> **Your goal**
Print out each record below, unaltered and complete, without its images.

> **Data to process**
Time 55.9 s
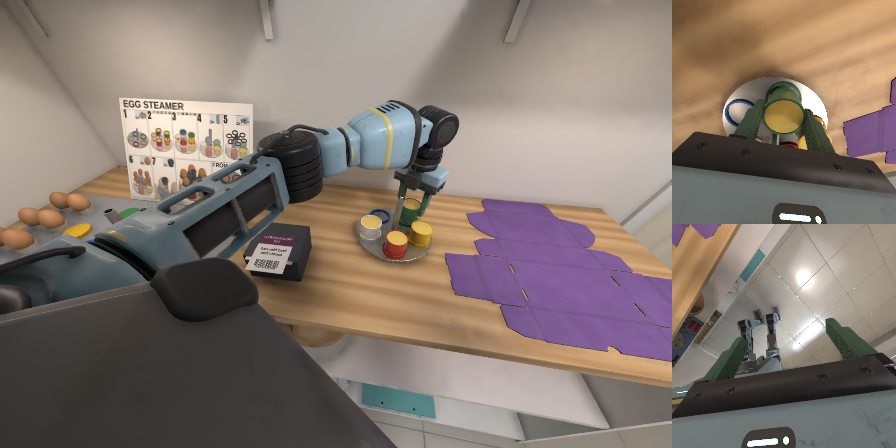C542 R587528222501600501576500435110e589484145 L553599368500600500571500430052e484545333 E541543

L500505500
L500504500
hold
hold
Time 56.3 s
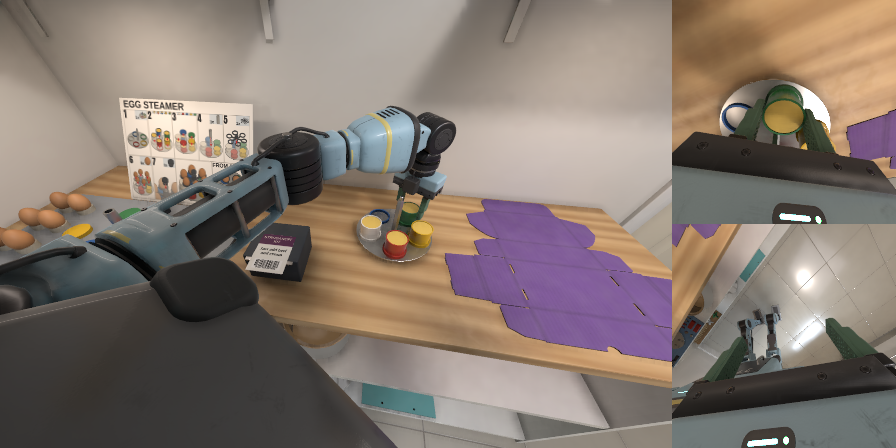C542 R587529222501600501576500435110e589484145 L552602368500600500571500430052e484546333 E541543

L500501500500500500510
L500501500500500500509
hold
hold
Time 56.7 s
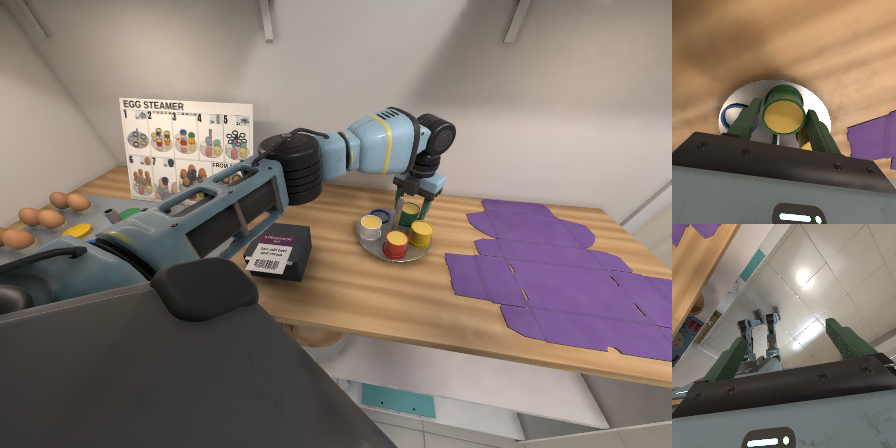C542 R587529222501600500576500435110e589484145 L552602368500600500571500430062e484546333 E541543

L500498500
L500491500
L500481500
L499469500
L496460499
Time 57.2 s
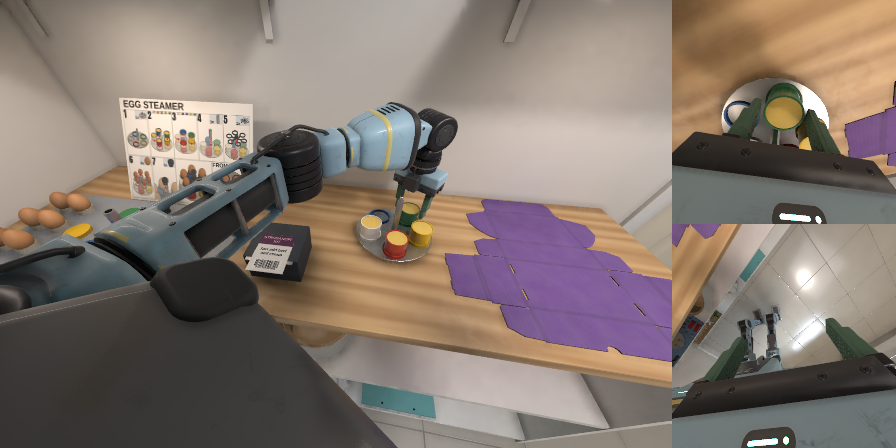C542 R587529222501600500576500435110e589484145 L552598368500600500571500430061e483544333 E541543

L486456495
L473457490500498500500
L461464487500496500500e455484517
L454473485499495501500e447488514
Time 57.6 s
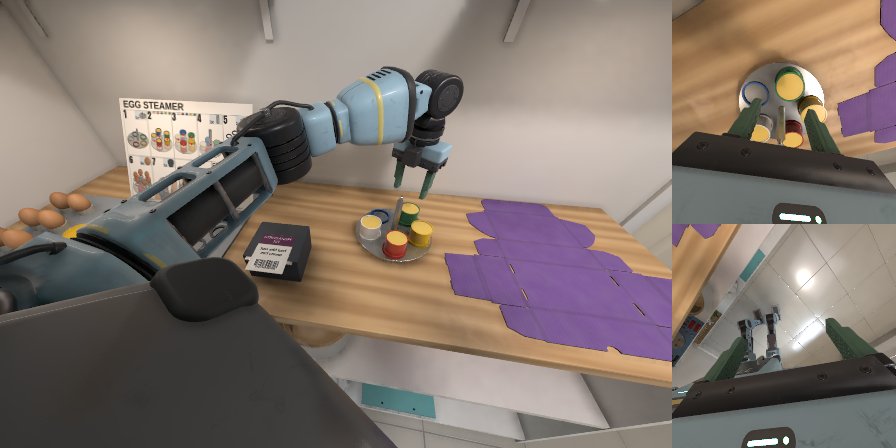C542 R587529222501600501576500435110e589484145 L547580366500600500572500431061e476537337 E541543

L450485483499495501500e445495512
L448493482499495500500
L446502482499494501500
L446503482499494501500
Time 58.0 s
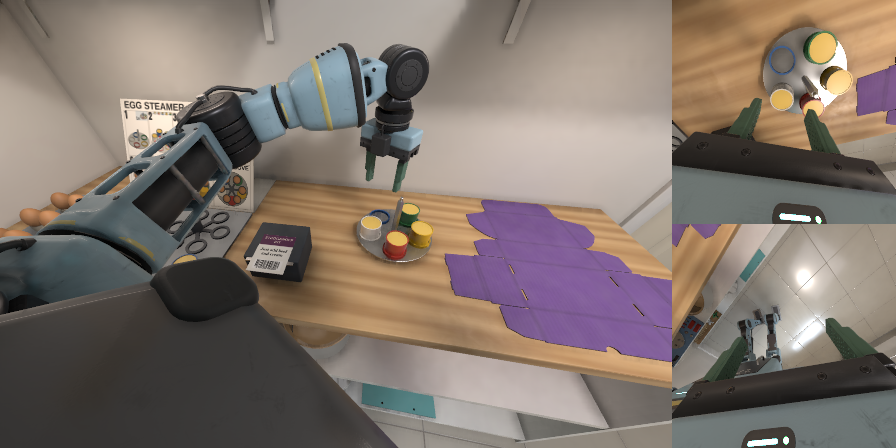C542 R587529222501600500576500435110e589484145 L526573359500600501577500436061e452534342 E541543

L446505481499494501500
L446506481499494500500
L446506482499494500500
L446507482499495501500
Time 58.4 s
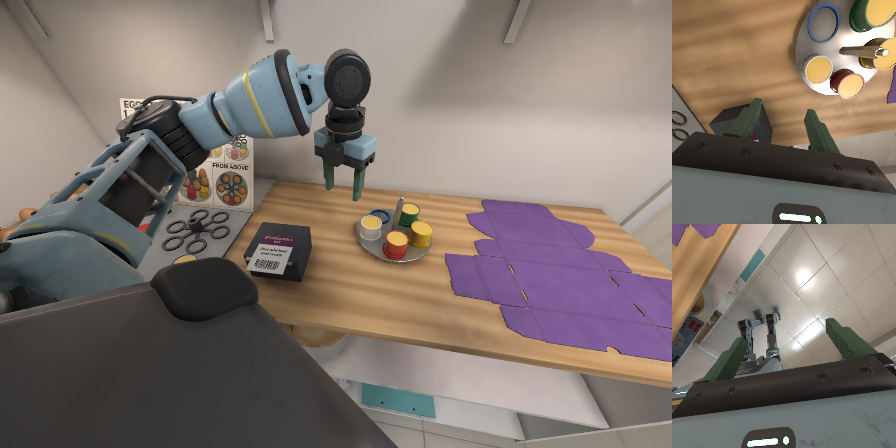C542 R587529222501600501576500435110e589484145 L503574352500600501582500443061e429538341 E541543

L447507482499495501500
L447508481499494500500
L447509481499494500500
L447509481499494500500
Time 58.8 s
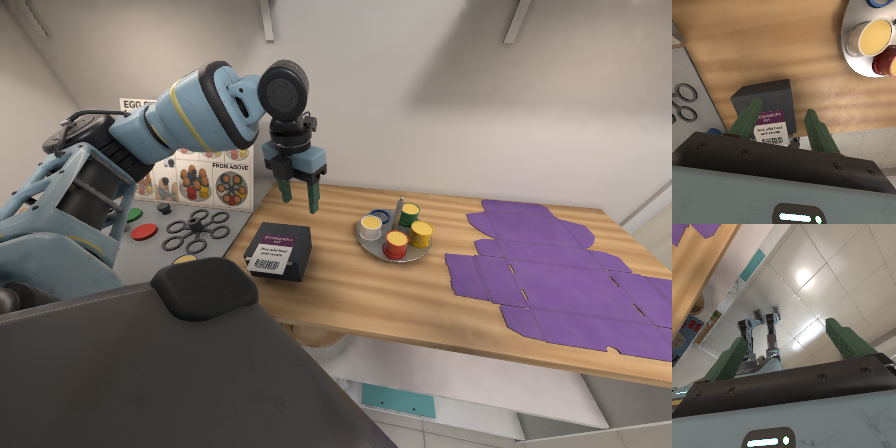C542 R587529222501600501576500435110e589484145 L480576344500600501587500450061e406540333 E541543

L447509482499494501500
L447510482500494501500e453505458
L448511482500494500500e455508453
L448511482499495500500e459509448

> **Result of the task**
Time 55.9 s
C542 R587528222501600501576500435110e589484145 L553599368500600500571500430052e484545333 E541543

L500505500
L500504500
hold
hold
Time 56.3 s
C542 R587529222501600501576500435110e589484145 L552602368500600500571500430052e484546333 E541543

L500501500500500500510
L500501500500500500509
hold
hold
Time 56.7 s
C542 R587529222501600500576500435110e589484145 L552602368500600500571500430062e484546333 E541543

L500498500
L500491500
L500481500
L499469500
L496460499
Time 57.2 s
C542 R587529222501600500576500435110e589484145 L552598368500600500571500430061e483544333 E541543

L486456495
L473457490500498500500
L461464487500496500500e455484517
L454473485499495501500e447488514
Time 57.6 s
C542 R587529222501600501576500435110e589484145 L547580366500600500572500431061e476537337 E541543

L450485483499495501500e445495512
L448493482499495500500
L446502482499494501500
L446503482499494501500
Time 58.0 s
C542 R587529222501600500576500435110e589484145 L526573359500600501577500436061e452534342 E541543

L446505481499494501500
L446506481499494500500
L446506482499494500500
L446507482499495501500
Time 58.4 s
C542 R587529222501600501576500435110e589484145 L503574352500600501582500443061e429538341 E541543

L447507482499495501500
L447508481499494500500
L447509481499494500500
L447509481499494500500
Time 58.8 s
C542 R587529222501600501576500435110e589484145 L480576344500600501587500450061e406540333 E541543

L447509482499494501500
L447510482500494501500e453505458
L448511482500494500500e455508453
L448511482499495500500e459509448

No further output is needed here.